A primeira vez que vi O Desprezo – há alguns bons anos – o amigo que o indicou me disse: “é fantástico! Todavia, nem parece um filme de Godard”. Referindo-se, evidentemente, à ausência das quebras de raccord que tanto marcam Acossado e Pierrot le Fou, por exemplo.
A trajetória dos cineastas da Nouvelle Vague, no entanto, nos mostra o contrário: O Desprezo não é só um filme de Godard (há, por exemplo, o uso marcante das cores como em Pierrot le Fou), é, antes disso, como nenhum, um retorno à sua própria origem e também à essência da Nouvelle Vague.
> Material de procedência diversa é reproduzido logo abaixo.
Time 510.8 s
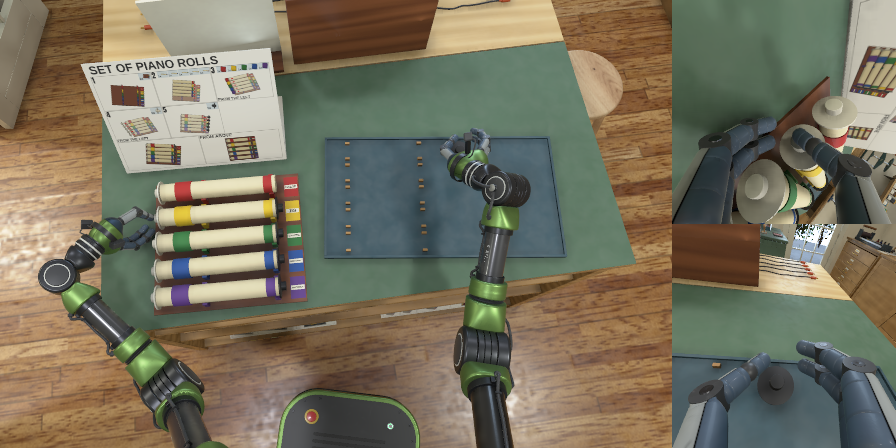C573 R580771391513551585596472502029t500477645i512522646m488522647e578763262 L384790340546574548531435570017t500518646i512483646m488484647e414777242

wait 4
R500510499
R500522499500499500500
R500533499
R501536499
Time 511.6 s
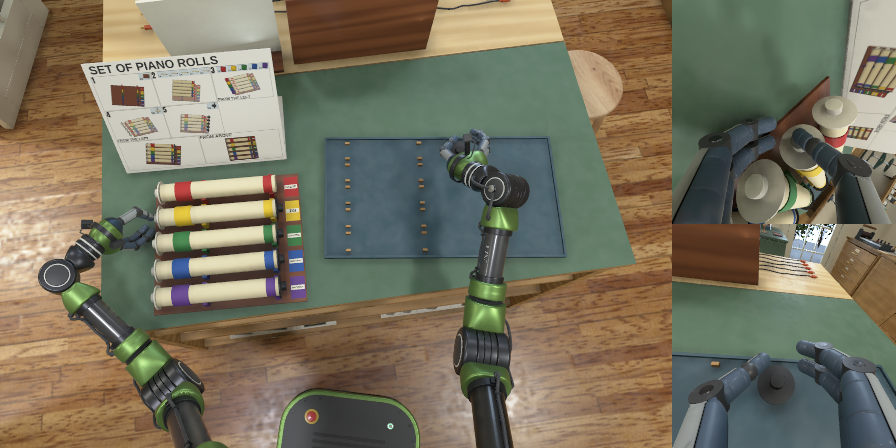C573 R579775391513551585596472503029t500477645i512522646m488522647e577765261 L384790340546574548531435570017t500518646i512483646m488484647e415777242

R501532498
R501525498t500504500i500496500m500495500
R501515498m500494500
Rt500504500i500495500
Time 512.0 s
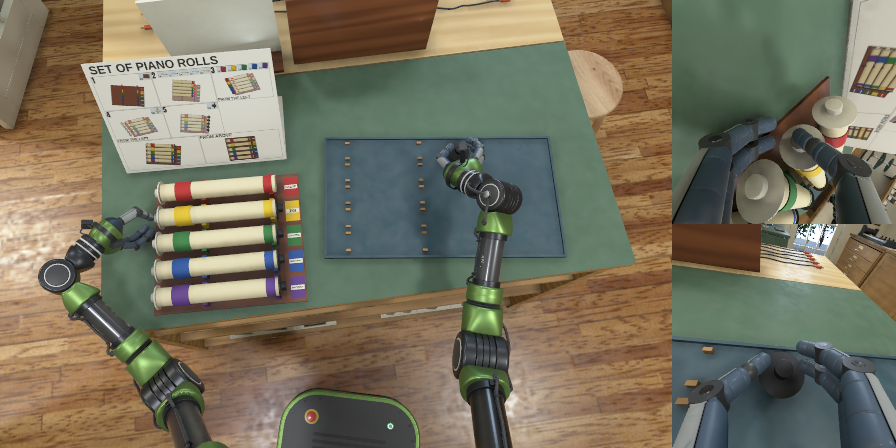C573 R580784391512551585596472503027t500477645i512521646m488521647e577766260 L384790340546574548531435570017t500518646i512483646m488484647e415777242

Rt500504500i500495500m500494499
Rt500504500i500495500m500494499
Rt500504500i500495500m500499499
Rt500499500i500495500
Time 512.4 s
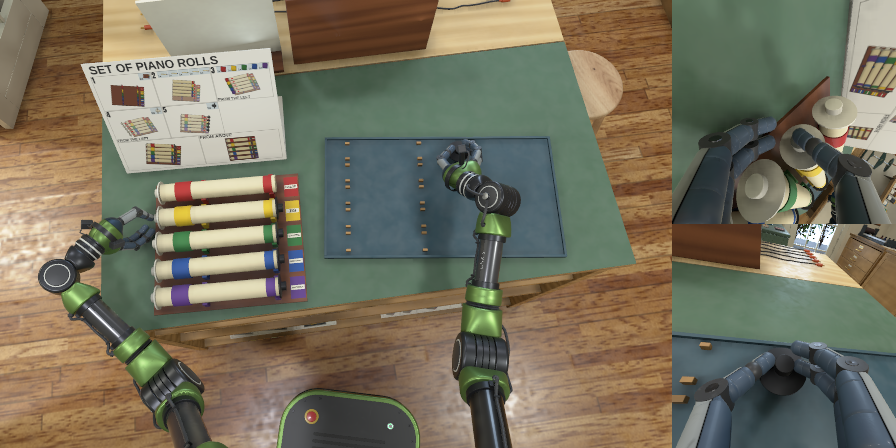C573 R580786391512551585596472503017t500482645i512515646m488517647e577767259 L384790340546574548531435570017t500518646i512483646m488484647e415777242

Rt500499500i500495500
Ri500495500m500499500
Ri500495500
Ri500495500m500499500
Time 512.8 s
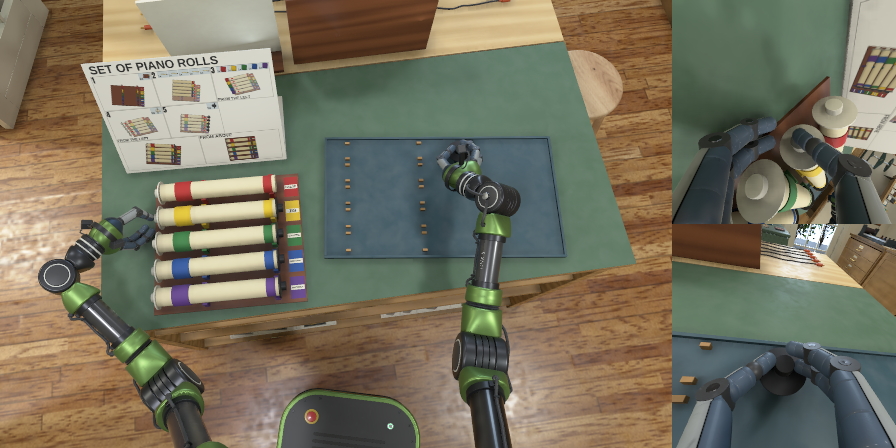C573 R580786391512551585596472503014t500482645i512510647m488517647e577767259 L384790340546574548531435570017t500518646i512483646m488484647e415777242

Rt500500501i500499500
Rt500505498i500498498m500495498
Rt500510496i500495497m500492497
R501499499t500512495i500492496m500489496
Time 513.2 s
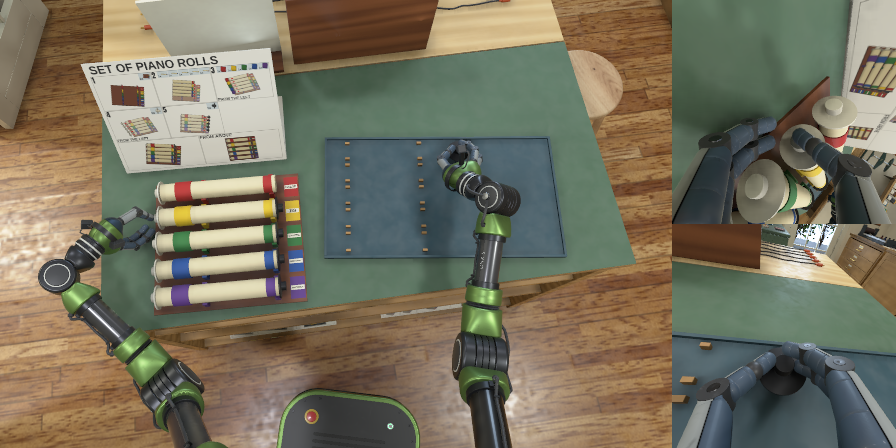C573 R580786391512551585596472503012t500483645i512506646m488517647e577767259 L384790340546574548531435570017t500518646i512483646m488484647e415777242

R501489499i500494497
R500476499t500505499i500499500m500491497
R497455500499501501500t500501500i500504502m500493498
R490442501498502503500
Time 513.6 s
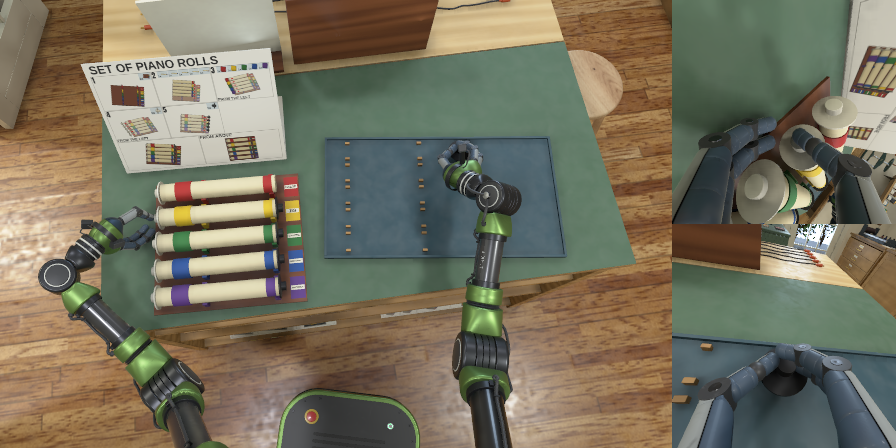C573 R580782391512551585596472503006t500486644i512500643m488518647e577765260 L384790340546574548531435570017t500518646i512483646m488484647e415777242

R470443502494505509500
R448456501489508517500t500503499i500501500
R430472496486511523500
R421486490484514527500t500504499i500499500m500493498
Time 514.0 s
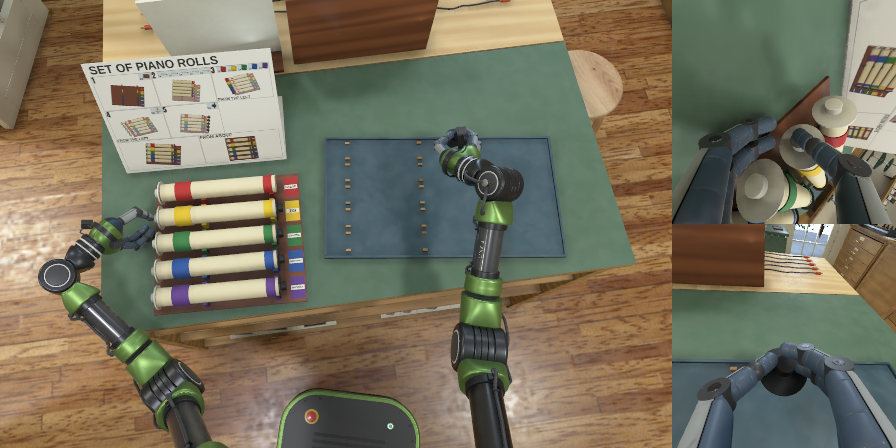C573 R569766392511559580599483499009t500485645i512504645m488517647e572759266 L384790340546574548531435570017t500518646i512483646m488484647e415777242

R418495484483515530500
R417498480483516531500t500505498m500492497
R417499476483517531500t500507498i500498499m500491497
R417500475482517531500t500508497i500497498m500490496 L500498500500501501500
Ora, Godard e os outros membros da Nouvelle Vague iniciaram na atividade cinematográfica como críticos da Cahiers du Cinéma. Período marcado pela defesa de um cinema de autor em detrimento de um modo de produção representado, entre outros, pela figura do produtor e sua interferência no processo criativo.
O Desprezo é justamente isso. É um manifesto em defesa da política dos autores, basta observar, por exemplo, a situação que Fritz Lang enfrenta no âmbito do universo diegético para perceber esse aspecto. Já no início do filme, quando filmada em três cores, vermelho, branco e azul, Camile aparece como uma alegoria que representa a França. Do mesmo modo, o filme rodado por Fritz Lang se passa na Itália. França e Itália são os berços da Nouvelle Vague e do Neorrealismo. Dois movimentos cinematográficos autorais, essências de um ideal de cinema moderno. O Desprezo, desse modo, demarca o encontro entre duas fases de Jean-Luc Godard: o crítico e o cineasta.